Hacker News new | ask | show | jobs
by benedictevans 2251 days ago
Sometimes frontier technology doesn't turn out as planned. Welcome to the tech industry - you will encounter more of this as your career continues ;)

So:

Magic Leap built a technology demonstrator, on a rig that was bolted to a table (as everyone has said). That demo was great. It was also, yes, bolted to a table. They have not turned that into a shipping mass-market consumer product.

Somehow, a bunch of people on the internets decided that because they, personally, hadn't seen the demo, anyone who had must be lying (or on acid?). This was, well, 'a bit silly', for lots of reasons, and it also missed the real challenges. The question was never 'does the tech demo exist?' Rather: Can they turn the optics on the table into something you can wear (that also has even better optics, with acceptable FOV, occlusion etc)? Can they go from a display technology to an actual platform?
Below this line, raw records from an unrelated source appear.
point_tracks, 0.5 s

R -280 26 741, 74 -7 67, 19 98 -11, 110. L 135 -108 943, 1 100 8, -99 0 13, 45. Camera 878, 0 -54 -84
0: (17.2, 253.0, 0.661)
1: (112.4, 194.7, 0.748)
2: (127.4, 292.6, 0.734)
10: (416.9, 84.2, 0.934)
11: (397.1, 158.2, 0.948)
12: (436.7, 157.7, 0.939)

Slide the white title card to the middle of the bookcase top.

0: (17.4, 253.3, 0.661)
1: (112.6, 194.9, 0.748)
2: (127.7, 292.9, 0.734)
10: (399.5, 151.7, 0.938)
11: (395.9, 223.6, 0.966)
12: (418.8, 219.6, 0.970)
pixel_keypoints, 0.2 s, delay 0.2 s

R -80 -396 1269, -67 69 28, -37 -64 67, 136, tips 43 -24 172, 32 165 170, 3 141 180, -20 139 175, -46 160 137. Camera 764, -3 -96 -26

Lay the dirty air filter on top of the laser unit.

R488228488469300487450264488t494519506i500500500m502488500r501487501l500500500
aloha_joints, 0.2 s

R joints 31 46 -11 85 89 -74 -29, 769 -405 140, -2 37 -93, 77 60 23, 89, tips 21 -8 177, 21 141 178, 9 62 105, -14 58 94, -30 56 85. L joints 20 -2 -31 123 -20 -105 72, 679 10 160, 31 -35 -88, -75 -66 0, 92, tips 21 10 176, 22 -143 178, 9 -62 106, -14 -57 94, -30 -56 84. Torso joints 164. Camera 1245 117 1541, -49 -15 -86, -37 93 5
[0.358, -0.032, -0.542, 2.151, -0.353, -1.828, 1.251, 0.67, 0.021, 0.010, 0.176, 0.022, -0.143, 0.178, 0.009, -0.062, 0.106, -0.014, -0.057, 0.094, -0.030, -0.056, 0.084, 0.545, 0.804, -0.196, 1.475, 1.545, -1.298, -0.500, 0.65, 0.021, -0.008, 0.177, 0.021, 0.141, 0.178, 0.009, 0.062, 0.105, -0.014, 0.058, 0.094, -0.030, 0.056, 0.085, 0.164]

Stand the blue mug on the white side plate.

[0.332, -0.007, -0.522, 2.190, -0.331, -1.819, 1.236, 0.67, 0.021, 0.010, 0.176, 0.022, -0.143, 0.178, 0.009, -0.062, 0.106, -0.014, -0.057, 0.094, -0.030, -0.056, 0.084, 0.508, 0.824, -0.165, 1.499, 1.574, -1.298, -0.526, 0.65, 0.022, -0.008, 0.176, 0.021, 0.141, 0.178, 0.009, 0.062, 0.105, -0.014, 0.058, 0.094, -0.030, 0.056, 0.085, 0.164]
Presume for the sake of argument that they solved all the optics etc questions - then they would be in the position of a company that had invented multitouch. That doesn't give you an iPhone. You still have to make an actual smartphone, work out the software and the UI, build an ecosystem, create an app store, get to scaled mass production, and that's really expensive. Or, someone had to - you could licence it out in some way (which is what Qualcomm did with CDMA - Qualcomm doesn't make phones or build cellular networks)

So: imagine back in 2006, you'd seen Jeff Han's multitouch demo. It was three feet across, came in several packing cases, and it was very very cool. But it wasn't an iPhone.